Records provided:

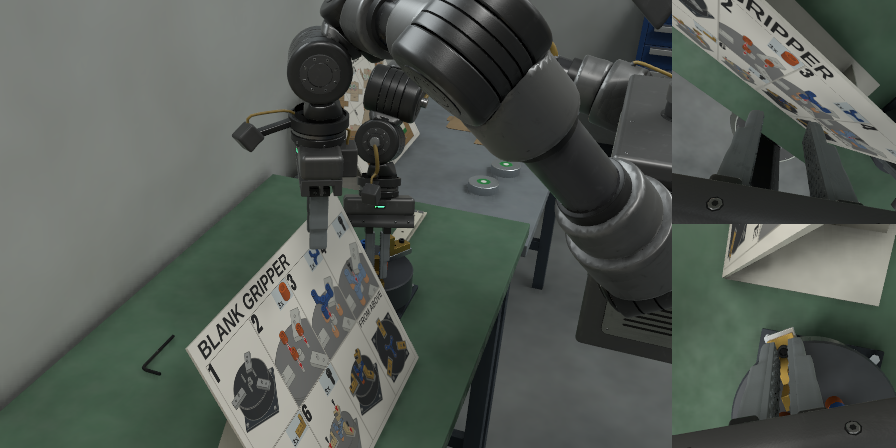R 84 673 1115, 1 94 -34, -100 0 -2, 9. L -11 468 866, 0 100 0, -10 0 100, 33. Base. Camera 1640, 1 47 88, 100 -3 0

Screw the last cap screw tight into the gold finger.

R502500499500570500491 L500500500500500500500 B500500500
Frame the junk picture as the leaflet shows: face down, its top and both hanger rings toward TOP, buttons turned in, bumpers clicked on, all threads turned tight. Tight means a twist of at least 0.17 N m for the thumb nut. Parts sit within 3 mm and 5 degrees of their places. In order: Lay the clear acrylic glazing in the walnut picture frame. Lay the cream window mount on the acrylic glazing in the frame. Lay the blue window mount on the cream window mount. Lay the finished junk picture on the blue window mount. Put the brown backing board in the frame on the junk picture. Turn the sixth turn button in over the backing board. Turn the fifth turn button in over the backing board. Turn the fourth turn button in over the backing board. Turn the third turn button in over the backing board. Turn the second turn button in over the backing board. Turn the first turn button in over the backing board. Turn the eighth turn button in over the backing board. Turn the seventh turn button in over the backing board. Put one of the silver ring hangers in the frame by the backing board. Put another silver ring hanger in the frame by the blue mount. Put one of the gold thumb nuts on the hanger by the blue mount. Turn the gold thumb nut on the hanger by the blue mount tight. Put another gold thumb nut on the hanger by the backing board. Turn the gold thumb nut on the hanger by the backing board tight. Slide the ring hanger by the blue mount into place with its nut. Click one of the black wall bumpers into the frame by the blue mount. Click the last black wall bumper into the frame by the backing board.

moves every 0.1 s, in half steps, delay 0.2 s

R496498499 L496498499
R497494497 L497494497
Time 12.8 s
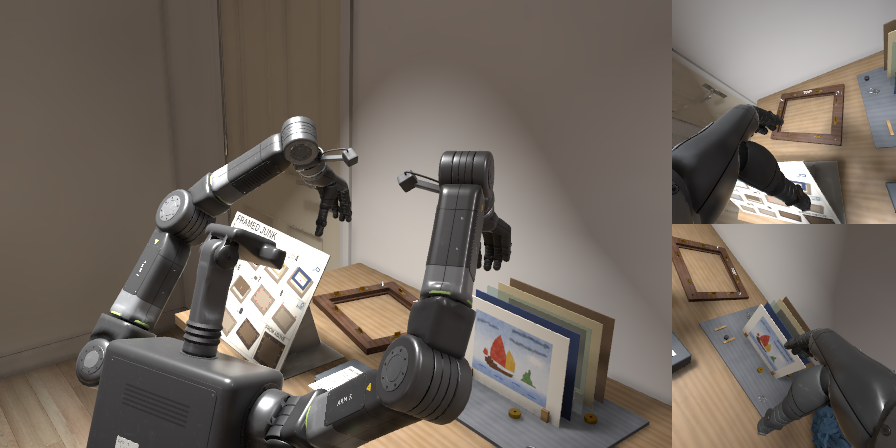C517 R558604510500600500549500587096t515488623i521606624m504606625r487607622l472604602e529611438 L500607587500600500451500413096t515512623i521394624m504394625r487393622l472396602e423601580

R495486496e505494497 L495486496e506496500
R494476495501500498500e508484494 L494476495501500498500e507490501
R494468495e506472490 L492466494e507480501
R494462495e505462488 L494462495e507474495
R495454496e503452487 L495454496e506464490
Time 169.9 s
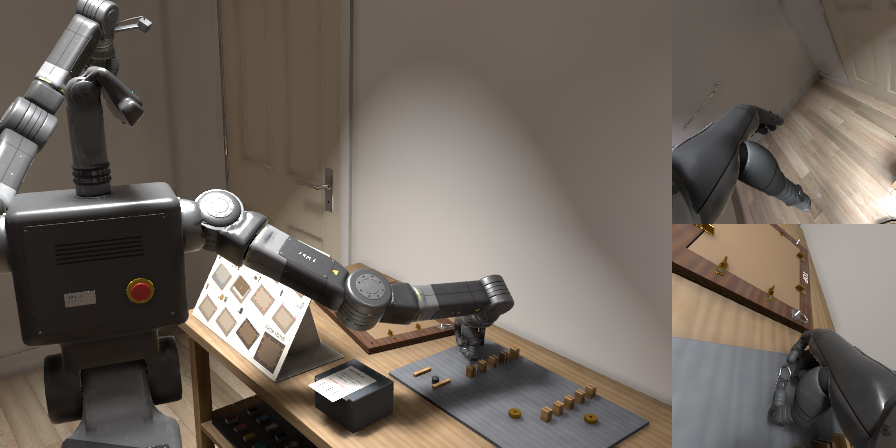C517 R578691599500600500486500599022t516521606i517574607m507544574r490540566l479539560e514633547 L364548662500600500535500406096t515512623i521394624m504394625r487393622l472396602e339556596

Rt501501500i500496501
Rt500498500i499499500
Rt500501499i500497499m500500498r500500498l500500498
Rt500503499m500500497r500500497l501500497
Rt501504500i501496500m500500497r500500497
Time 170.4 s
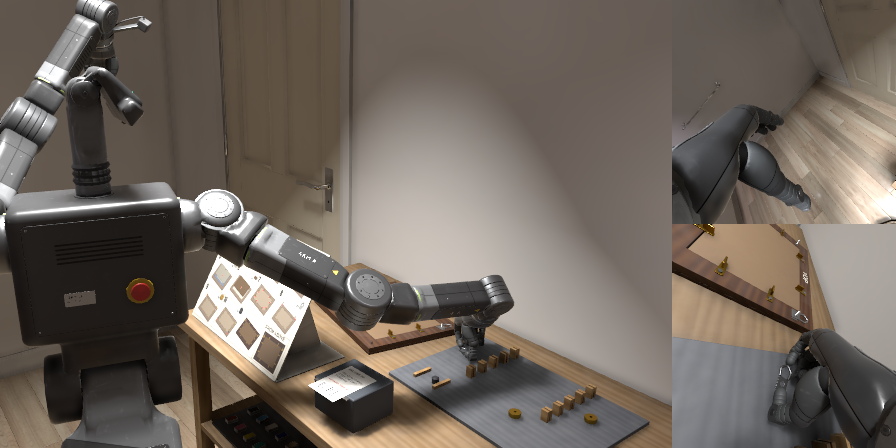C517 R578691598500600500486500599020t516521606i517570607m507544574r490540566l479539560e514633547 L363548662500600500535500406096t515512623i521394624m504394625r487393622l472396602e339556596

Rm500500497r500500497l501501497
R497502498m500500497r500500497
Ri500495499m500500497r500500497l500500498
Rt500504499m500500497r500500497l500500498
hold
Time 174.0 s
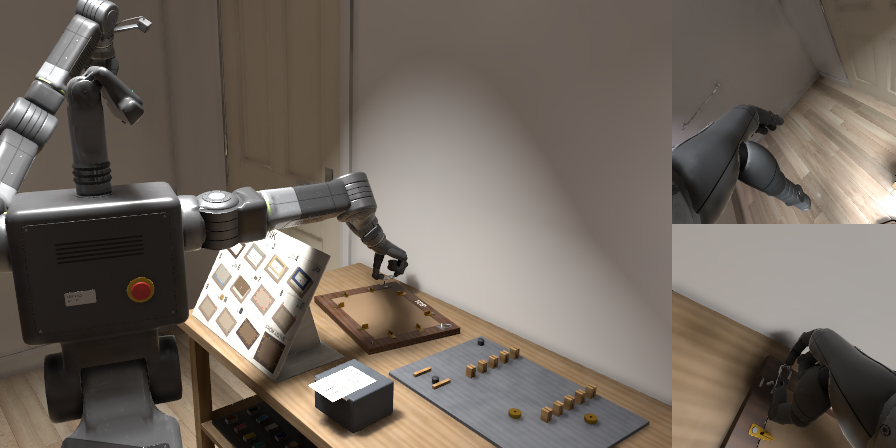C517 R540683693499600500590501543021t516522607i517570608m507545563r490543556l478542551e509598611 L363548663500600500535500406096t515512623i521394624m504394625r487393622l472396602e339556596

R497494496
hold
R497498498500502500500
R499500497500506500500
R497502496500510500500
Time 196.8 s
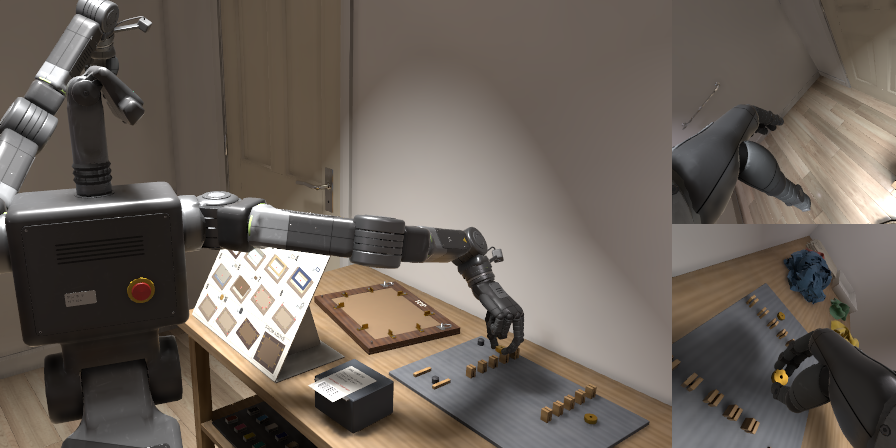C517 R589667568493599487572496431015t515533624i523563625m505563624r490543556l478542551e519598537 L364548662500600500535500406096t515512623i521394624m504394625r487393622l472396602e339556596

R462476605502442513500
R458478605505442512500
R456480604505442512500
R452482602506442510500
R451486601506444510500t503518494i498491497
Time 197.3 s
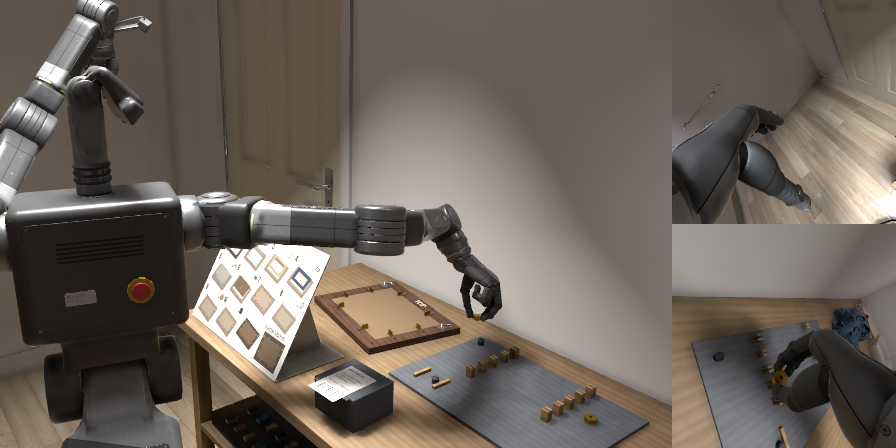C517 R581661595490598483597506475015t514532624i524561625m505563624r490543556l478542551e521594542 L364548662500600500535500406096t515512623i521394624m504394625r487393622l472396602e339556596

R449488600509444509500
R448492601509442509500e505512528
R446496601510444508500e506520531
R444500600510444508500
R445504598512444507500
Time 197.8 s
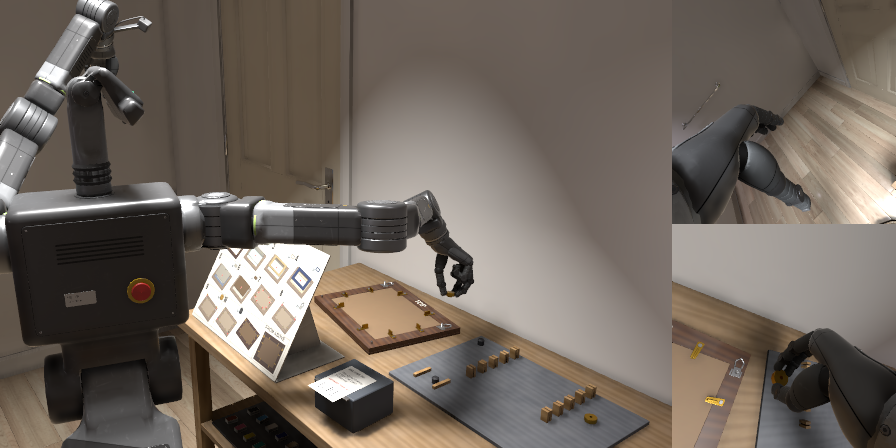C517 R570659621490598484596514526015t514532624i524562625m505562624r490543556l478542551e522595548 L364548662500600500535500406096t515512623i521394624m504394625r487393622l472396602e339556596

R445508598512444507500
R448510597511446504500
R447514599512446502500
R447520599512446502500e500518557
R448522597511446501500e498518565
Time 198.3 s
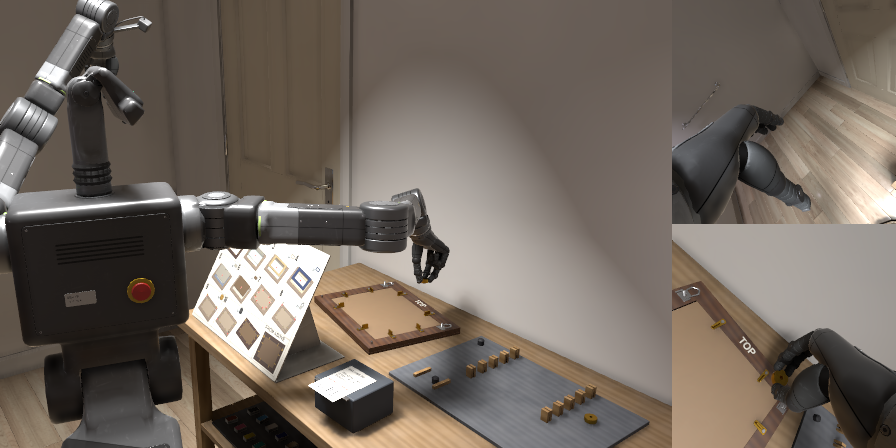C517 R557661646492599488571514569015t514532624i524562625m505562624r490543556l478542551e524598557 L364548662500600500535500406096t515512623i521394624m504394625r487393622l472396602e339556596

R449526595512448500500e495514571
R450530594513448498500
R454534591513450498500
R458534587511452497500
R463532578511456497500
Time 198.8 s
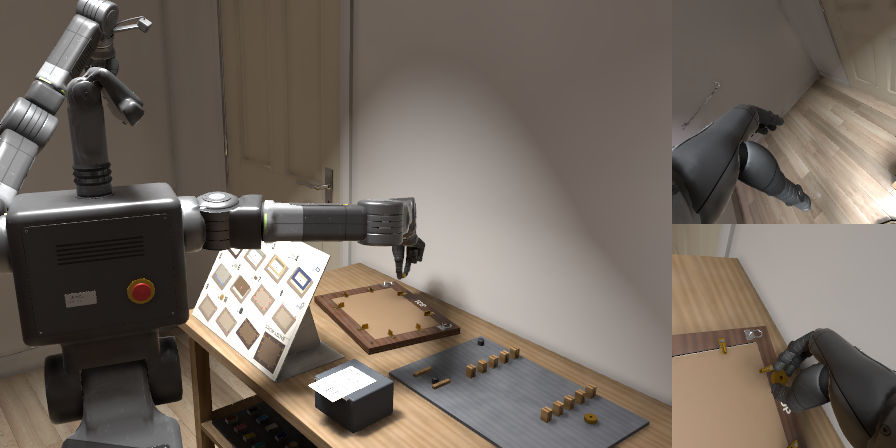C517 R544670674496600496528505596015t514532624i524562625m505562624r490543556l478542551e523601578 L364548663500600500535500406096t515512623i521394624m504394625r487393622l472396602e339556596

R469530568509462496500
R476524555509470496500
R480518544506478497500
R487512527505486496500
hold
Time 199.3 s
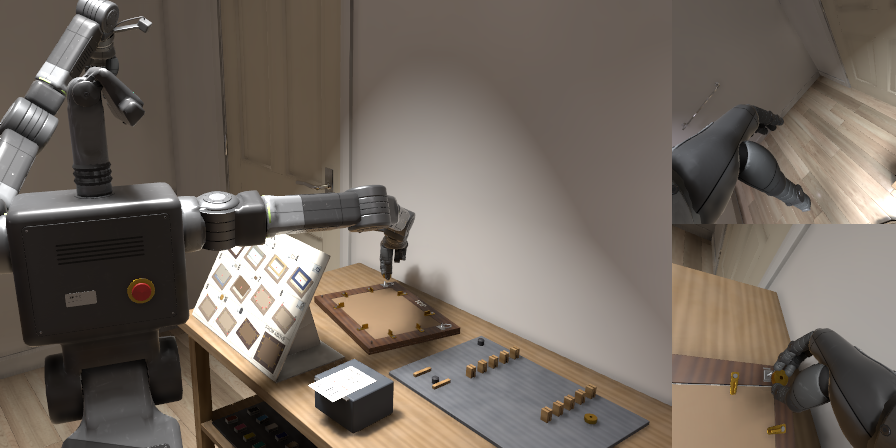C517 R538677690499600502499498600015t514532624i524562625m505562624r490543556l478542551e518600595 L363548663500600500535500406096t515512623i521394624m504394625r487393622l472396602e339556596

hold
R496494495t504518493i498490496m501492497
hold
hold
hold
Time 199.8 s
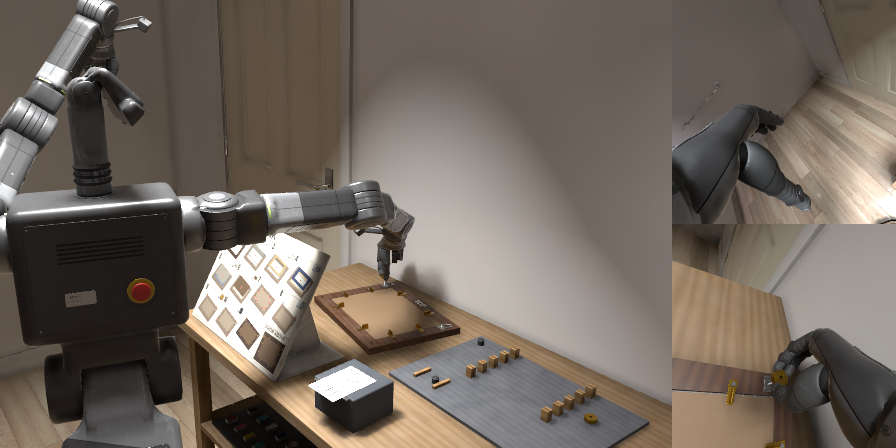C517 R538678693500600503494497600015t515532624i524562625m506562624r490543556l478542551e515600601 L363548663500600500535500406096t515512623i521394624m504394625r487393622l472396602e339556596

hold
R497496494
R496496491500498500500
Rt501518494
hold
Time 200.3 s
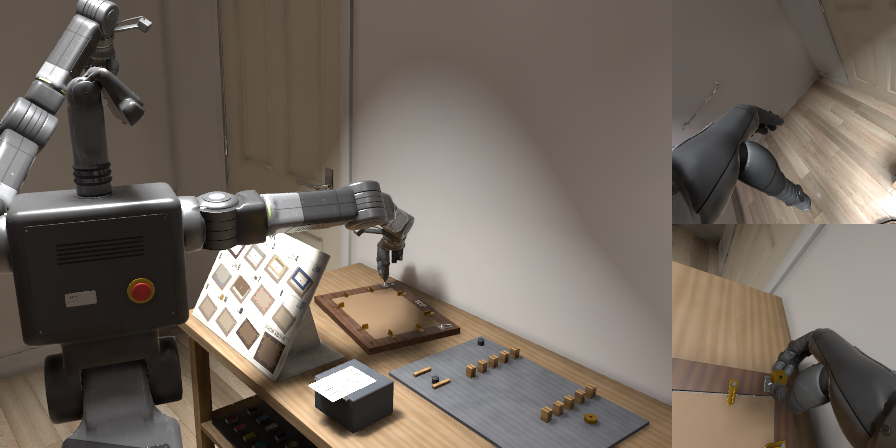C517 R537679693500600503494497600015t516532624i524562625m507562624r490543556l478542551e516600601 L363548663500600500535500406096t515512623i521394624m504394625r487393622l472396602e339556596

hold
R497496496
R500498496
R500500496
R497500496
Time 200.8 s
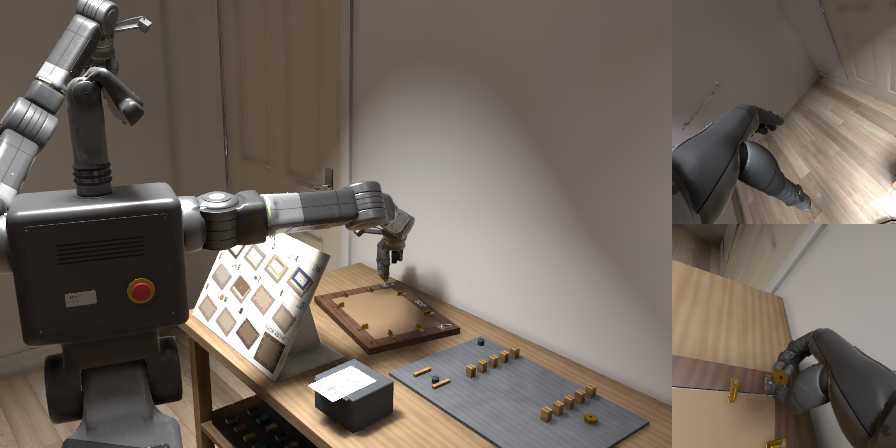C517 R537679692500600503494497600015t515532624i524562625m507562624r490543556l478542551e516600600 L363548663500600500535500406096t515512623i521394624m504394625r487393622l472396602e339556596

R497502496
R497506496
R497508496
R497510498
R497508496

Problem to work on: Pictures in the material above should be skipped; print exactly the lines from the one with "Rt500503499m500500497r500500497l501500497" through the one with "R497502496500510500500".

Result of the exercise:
Rt500503499m500500497r500500497l501500497
Rt501504500i501496500m500500497r500500497
Time 170.4 s
C517 R578691598500600500486500599020t516521606i517570607m507544574r490540566l479539560e514633547 L363548662500600500535500406096t515512623i521394624m504394625r487393622l472396602e339556596

Rm500500497r500500497l501501497
R497502498m500500497r500500497
Ri500495499m500500497r500500497l500500498
Rt500504499m500500497r500500497l500500498
hold
Time 174.0 s
C517 R540683693499600500590501543021t516522607i517570608m507545563r490543556l478542551e509598611 L363548663500600500535500406096t515512623i521394624m504394625r487393622l472396602e339556596

R497494496
hold
R497498498500502500500
R499500497500506500500
R497502496500510500500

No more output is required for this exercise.